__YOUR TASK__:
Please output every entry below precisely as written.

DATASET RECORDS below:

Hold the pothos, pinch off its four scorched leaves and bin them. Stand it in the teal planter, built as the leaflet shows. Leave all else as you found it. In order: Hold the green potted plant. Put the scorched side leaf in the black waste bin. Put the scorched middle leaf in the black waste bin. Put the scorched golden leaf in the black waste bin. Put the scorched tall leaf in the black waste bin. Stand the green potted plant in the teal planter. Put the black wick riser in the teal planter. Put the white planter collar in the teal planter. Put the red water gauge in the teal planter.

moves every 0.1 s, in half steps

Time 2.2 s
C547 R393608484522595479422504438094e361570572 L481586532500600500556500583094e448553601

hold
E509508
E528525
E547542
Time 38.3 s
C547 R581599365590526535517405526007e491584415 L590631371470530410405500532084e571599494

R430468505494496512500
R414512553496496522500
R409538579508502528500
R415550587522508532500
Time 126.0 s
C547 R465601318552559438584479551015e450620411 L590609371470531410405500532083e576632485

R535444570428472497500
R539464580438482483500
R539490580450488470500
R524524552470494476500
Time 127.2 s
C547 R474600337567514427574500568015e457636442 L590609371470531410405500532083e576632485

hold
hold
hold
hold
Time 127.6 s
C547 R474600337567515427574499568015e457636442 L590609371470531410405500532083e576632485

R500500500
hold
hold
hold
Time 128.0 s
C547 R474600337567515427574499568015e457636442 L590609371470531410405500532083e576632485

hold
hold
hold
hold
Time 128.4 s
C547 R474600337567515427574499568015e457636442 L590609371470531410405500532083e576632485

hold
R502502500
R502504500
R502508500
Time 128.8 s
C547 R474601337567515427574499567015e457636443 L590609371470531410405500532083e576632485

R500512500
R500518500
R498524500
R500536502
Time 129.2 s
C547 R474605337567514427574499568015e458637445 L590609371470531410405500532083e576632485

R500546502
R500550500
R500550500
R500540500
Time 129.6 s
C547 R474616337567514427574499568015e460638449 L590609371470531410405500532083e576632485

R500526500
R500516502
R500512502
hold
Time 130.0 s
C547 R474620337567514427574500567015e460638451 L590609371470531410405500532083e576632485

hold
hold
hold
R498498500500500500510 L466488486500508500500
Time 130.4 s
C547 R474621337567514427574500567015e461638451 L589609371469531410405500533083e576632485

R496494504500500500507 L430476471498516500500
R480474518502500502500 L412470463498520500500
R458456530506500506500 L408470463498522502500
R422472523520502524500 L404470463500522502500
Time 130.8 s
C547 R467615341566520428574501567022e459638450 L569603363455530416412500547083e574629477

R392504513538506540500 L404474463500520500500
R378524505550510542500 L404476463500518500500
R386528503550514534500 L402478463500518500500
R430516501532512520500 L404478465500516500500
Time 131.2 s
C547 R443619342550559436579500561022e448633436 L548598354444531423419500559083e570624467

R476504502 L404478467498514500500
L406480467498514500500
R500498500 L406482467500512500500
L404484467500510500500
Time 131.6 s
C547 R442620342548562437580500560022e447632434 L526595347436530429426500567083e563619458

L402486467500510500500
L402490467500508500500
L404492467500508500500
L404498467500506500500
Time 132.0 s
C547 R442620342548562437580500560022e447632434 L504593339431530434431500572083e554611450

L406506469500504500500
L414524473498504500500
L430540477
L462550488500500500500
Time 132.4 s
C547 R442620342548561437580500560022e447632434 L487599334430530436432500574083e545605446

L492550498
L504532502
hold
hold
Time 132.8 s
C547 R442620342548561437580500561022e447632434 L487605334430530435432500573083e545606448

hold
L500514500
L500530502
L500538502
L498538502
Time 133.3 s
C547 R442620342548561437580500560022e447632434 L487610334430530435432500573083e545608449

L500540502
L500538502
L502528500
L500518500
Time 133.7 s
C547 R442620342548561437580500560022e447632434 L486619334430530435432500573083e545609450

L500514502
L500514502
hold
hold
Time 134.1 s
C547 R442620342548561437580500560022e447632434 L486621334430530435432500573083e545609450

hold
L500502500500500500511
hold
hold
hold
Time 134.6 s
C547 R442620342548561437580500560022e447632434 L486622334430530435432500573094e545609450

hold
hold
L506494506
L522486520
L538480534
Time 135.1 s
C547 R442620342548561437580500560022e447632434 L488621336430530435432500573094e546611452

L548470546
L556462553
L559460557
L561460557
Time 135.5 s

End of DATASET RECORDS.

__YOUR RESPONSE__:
Hold the pothos, pinch off its four scorched leaves and bin them. Stand it in the teal planter, built as the leaflet shows. Leave all else as you found it. In order: Hold the green potted plant. Put the scorched side leaf in the black waste bin. Put the scorched middle leaf in the black waste bin. Put the scorched golden leaf in the black waste bin. Put the scorched tall leaf in the black waste bin. Stand the green potted plant in the teal planter. Put the black wick riser in the teal planter. Put the white planter collar in the teal planter. Put the red water gauge in the teal planter.

moves every 0.1 s, in half steps

Time 2.2 s
C547 R393608484522595479422504438094e361570572 L481586532500600500556500583094e448553601

hold
E509508
E528525
E547542
Time 38.3 s
C547 R581599365590526535517405526007e491584415 L590631371470530410405500532084e571599494

R430468505494496512500
R414512553496496522500
R409538579508502528500
R415550587522508532500
Time 126.0 s
C547 R465601318552559438584479551015e450620411 L590609371470531410405500532083e576632485

R535444570428472497500
R539464580438482483500
R539490580450488470500
R524524552470494476500
Time 127.2 s
C547 R474600337567514427574500568015e457636442 L590609371470531410405500532083e576632485

hold
hold
hold
hold
Time 127.6 s
C547 R474600337567515427574499568015e457636442 L590609371470531410405500532083e576632485

R500500500
hold
hold
hold
Time 128.0 s
C547 R474600337567515427574499568015e457636442 L590609371470531410405500532083e576632485

hold
hold
hold
hold
Time 128.4 s
C547 R474600337567515427574499568015e457636442 L590609371470531410405500532083e576632485

hold
R502502500
R502504500
R502508500
Time 128.8 s
C547 R474601337567515427574499567015e457636443 L590609371470531410405500532083e576632485

R500512500
R500518500
R498524500
R500536502
Time 129.2 s
C547 R474605337567514427574499568015e458637445 L590609371470531410405500532083e576632485

R500546502
R500550500
R500550500
R500540500
Time 129.6 s
C547 R474616337567514427574499568015e460638449 L590609371470531410405500532083e576632485

R500526500
R500516502
R500512502
hold
Time 130.0 s
C547 R474620337567514427574500567015e460638451 L590609371470531410405500532083e576632485

hold
hold
hold
R498498500500500500510 L466488486500508500500
Time 130.4 s
C547 R474621337567514427574500567015e461638451 L589609371469531410405500533083e576632485

R496494504500500500507 L430476471498516500500
R480474518502500502500 L412470463498520500500
R458456530506500506500 L408470463498522502500
R422472523520502524500 L404470463500522502500
Time 130.8 s
C547 R467615341566520428574501567022e459638450 L569603363455530416412500547083e574629477

R392504513538506540500 L404474463500520500500
R378524505550510542500 L404476463500518500500
R386528503550514534500 L402478463500518500500
R430516501532512520500 L404478465500516500500
Time 131.2 s
C547 R443619342550559436579500561022e448633436 L548598354444531423419500559083e570624467

R476504502 L404478467498514500500
L406480467498514500500
R500498500 L406482467500512500500
L404484467500510500500
Time 131.6 s
C547 R442620342548562437580500560022e447632434 L526595347436530429426500567083e563619458

L402486467500510500500
L402490467500508500500
L404492467500508500500
L404498467500506500500
Time 132.0 s
C547 R442620342548562437580500560022e447632434 L504593339431530434431500572083e554611450

L406506469500504500500
L414524473498504500500
L430540477
L462550488500500500500
Time 132.4 s
C547 R442620342548561437580500560022e447632434 L487599334430530436432500574083e545605446

L492550498
L504532502
hold
hold
Time 132.8 s
C547 R442620342548561437580500561022e447632434 L487605334430530435432500573083e545606448

hold
L500514500
L500530502
L500538502
L498538502
Time 133.3 s
C547 R442620342548561437580500560022e447632434 L487610334430530435432500573083e545608449

L500540502
L500538502
L502528500
L500518500
Time 133.7 s
C547 R442620342548561437580500560022e447632434 L486619334430530435432500573083e545609450

L500514502
L500514502
hold
hold
Time 134.1 s
C547 R442620342548561437580500560022e447632434 L486621334430530435432500573083e545609450

hold
L500502500500500500511
hold
hold
hold
Time 134.6 s
C547 R442620342548561437580500560022e447632434 L486622334430530435432500573094e545609450

hold
hold
L506494506
L522486520
L538480534
Time 135.1 s
C547 R442620342548561437580500560022e447632434 L488621336430530435432500573094e546611452

L548470546
L556462553
L559460557
L561460557
Time 135.5 s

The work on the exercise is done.